それからガルト達は7日かけて、ヒフキヤマ王国を目指した。道中、魔物の襲撃もあったが、ガルトとジュラドが撃退し、比較的安全な旅を送ることができていた。


現在、ガルト達は【焔の大山】を登っている。そこから目に写るのは、ヒフキヤマ王国の王都、【王都ボルケーノ】だ。


「ここがヒフキヤマ王国なんですね…それにしても、ヒフキヤマ王国の国境には検問所がひとつもありませんでしたが、なぜなんでしょうね。」


ジュラドが呟くと、王都の使者が答えた。


「ヒフキヤマ王国は鍛冶で成り立っている国家です。そのため、観光客が訪ねやすいように検問所を王都のみにしているのですよ。」


(なるほど、商売を生業としている国ならではの政策なのか。)


ガルトは心の中でそう呟いた。そして、いよいよ王都ボルケーノの検問所が見えてきた。


検問所へつくと、数名のドワーフが迎えてくれた。


「ん?お前さん方、王都の使いか。何をしに来た?」

「キングス国王の命により、ヒフキヤマ王国の国王と会談をしたく参りました。」

「了解した。国王、アカツチ様に伝えておこう。」


門番がそう言うと門が開き、いよいよ王都ボルケーノへ入ることができた。


ガルトは馬車の窓から外を見る。そこには、鍛冶をしている最中のドワーフや、他の種族が品物を買っている様子が見られた。どの品物も繊細で、とても美しいものであった。

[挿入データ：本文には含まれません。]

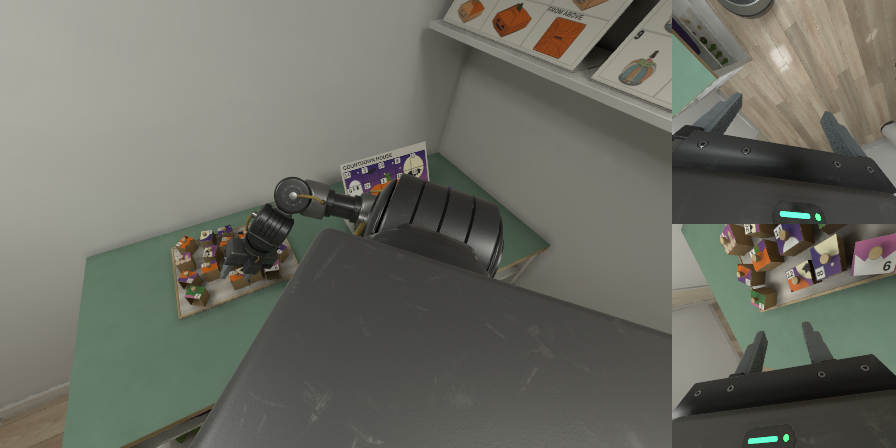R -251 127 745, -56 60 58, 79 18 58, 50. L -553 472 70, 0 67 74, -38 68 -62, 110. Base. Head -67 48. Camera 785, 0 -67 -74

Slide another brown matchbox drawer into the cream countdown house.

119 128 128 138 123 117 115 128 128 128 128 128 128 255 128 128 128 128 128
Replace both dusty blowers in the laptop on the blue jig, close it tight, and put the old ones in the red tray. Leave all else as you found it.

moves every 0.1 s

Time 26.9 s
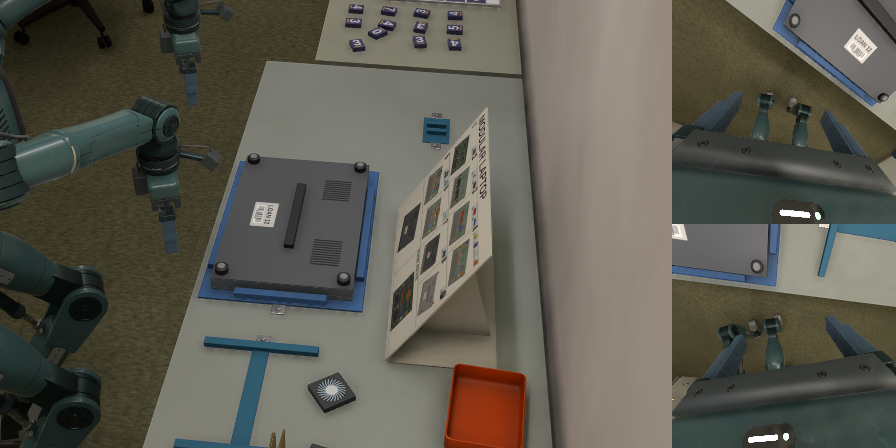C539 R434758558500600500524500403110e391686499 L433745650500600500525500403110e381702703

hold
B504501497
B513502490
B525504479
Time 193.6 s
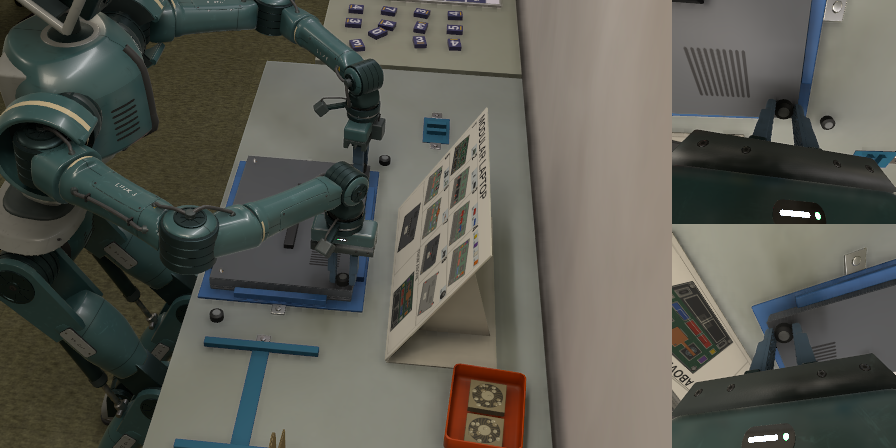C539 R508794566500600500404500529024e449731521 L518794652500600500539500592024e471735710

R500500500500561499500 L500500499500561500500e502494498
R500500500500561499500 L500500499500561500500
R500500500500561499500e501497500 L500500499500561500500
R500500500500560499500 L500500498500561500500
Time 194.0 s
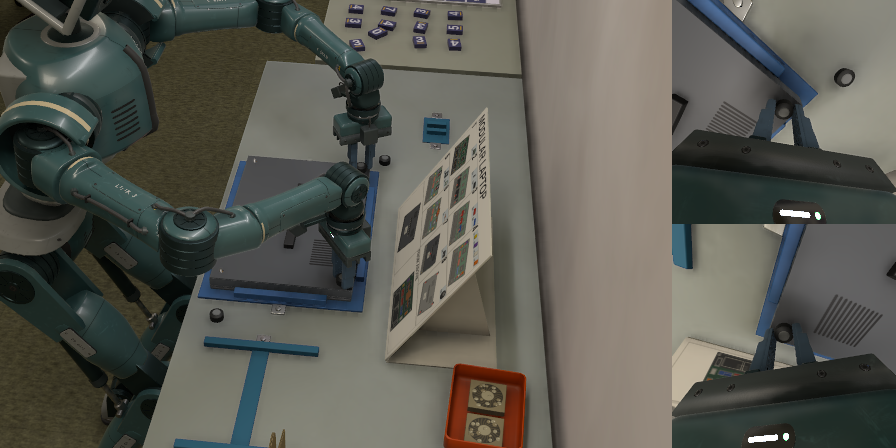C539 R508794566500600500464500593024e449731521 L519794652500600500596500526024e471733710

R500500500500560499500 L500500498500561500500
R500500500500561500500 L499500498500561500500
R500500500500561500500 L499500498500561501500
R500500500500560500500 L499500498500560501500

「…良い素材が使われているな。ラグーナの鍛冶屋と負けず劣らずだ。」

「ラグーナの鍛冶屋もドワーフが運営してましたからね。」


そうしてしばらく馬車が走ると、立派な宮殿が見えてきた。これこそがヒフキヤマ王国の王城、【ボルケーノ城】である。


「…立派な城だ。」


城のすぐ横には馬車を止められる場所があり、ガルト達はそこへと馬車を止めた。


「…ひとつ疑問に思ったが、先程検問所で用件を言ったばかりなのに、もう王城へと入っても良いのか?」

「アカツチ国王とライオネル国王はとても仲が良いのです。そのため、事前に連絡無しでも謁見ができることをお互いに契約しているのです。」


使者がそう答えると、ガルトは「そうか」と言って馬車から降りた。ガルトに続いてジュラドも降りる。


それから、ガルト達は城の門をくぐり、いよいよ城の中へと入った。城の中は豪華で、たくさんの武具が置かれていた。ガルト達は床に敷いてある赤いカーペットの上を進んでいく。


しばらく進むと、ひときわ豪華な扉に辿り着いた。その扉の前にいる、槍を持った二人のドワーフが口を開いた。


「ここから先には国王、アカツチ様が居られる。」

「了解しました。」


二人のドワーフが門を開き、その奥には玉座に座る、国王らしき人物が見えた。


使者、ガルト、ジュラドは前へと進み、跪いた。


「この度は謁見する機会を設けていただき、感謝いたします。アカツチ様。」

「うむ。楽にせよ。俺は堅苦しいことは嫌いなものでな。」

「はっ………今回謁見させていただく内容ですが、現在、魔族による人族への攻撃が多発しております。そこで、ヒフキヤマ王国を含めた、他種族の協力を要請しに参りました。」

「なるほどのう…」


国王は腕を組み少し考え込んだ後、ガルト達に向かって口を開いた。


「近頃の魔族の動きには目に余るものがある。我らドワーフの採掘場で、功績を盗むという報告もいくつか上がっている。我らドワーフもそろそろ看過できんと思っていたところよ。有事の際は我らの軍も協力することとしよう。」

「ありがとうございます。」


そして、その謁見の場に、大きな音を立てて扉を開けてきた、大きなハンマーを持った一人のドワーフが来た。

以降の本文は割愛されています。